Mounted in the middle of the NSX, the twin-turbo, hand-assembled 3.5-liter V6 gasoline engine generates a whopping 500 horsepower at 6500-7500 rpm, and 406 pound-feet of torque at 2000-6000 rpm. Combined output, working with a trio of electric motors, is 573 horsepower. Two of the electric motors drive the left and right front wheels, independently, whereas the third (at the rear) serves as a Direct Drive motor-generator. A nine-speed dual-clutch transmission sends all that energy to all four wheels, via Acura’s Sport Hybrid Super Handling All-Wheel Drive (SH-AWD).
A lithium-ion battery pack is mounted ahead of the engine. The NSX body uses carbon fiber, aluminum and steel, as well as a considerable amount of aluminum in the chassis. Weighing just over 3,803 pounds, the NSX has 42/58 (front/rear) weight distribution. The driver can choose from four selectable modes: Quiet, Sport, Sport+ or Track.
High-performance summer tires are standard: 19-inch front and 20-inch rear. Ultimate-handling performance tires are optional.
Acura describes the NSX instrumentation as “intuitive,” set into a simple control layout. The center console is designed to minimize distractions.

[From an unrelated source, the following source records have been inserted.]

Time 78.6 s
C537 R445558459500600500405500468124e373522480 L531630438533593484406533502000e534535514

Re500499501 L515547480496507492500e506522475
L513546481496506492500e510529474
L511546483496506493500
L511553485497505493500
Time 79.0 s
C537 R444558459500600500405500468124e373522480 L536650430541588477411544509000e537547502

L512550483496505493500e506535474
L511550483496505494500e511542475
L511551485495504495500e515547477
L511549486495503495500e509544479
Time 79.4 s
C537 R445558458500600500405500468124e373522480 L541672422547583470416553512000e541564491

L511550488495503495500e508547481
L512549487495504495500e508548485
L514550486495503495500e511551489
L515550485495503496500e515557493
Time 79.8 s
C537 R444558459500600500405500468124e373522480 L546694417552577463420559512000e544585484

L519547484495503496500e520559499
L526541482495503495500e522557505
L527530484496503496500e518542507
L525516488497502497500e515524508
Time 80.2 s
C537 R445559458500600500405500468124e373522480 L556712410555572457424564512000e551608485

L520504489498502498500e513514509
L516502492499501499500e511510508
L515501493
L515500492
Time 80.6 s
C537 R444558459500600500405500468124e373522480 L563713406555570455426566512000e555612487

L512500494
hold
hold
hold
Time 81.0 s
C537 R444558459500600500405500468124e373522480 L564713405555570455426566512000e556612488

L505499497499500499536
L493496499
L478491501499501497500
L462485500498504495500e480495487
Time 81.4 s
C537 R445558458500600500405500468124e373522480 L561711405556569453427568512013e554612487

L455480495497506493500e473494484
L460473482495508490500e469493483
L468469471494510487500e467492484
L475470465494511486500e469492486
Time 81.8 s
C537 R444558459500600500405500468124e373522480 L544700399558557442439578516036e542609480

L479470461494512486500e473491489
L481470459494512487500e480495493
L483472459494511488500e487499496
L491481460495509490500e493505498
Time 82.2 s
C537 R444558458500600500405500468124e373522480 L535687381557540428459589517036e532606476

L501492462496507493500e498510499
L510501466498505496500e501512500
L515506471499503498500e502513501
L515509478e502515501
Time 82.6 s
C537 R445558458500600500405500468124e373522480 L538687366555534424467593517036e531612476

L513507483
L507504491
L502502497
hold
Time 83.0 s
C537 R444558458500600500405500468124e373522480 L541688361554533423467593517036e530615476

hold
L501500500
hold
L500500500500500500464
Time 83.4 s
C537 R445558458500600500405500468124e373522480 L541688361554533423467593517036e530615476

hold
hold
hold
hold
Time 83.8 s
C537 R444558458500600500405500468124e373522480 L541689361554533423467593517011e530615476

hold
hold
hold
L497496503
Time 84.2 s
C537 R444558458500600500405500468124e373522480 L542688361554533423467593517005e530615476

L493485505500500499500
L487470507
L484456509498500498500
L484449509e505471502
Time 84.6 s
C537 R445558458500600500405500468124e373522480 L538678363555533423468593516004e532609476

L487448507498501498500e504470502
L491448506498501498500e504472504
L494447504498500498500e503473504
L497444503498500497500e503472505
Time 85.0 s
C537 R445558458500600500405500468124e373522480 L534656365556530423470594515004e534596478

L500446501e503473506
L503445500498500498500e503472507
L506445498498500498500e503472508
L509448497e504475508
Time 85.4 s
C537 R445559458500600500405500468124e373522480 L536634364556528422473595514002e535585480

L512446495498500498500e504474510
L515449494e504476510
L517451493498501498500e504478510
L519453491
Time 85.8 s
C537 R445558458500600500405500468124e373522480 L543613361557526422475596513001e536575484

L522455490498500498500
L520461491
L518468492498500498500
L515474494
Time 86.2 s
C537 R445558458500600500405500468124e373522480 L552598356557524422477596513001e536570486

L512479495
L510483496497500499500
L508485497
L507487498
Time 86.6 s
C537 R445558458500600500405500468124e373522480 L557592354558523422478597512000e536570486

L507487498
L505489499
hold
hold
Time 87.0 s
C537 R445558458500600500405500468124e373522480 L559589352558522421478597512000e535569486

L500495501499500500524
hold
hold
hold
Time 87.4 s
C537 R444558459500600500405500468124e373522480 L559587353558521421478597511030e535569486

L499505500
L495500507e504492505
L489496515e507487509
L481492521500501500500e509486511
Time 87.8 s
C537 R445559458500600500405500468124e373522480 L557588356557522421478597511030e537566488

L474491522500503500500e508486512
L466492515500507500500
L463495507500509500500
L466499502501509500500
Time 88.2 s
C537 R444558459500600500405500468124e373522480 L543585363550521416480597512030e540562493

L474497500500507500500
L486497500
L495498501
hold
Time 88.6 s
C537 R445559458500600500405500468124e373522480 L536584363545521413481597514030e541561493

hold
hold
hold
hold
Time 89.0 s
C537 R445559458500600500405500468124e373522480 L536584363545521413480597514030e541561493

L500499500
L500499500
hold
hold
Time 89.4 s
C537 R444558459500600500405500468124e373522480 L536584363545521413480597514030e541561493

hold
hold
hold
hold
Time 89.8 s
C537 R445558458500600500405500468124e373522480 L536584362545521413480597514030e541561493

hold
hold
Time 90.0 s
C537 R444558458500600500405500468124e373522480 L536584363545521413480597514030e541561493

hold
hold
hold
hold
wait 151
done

Seats promise lateral and fore/aft support suitable for a supercar, with torso and side bolstering appropriate for a “high-limit” vehicle. Upholstery blends leather and Alcantara.
A single trim level is offered, priced at $157,800 (including the $1,800 destination charge).
If the amount of carbon fiber in the standard NSX doesn’t seem sufficient, you can specify more. Options include a carbon fiber body package for $9,000; a carbon fiber roof ($6,000); carbon fiber engine cover ($3,600) and carbon fiber interior package ($2,900). Semi-aniline full leather seating adds $2,500, while an Alcantara headliner costs $1,300 extra.
Initial examples of the NSX have been fitted with upgraded carbon-ceramic brakes, adding $9,900 or $10,600 to the starting price. If you request all the factory options, the total cost could escalate past $205,000.
Logical competitors to the new-generation NSX include the Audi R8, BMW i8, Lamborghini Huracan and far more costly Aventador; and the coming-soon Ford GT.
Few would imagine that such a striking supercar has a hybrid powertrain, but technology has moved well ahead since the original NSX. Largely because of its price—well into six figures—the 2017 NSX inevitably has a limited appeal. For those who can afford the tariff, and especially enthusiasts who fondly remember the original NSX, driving home a modern-day rendition may well prove irresistible. Just don’t go overboard with all those option possibilities.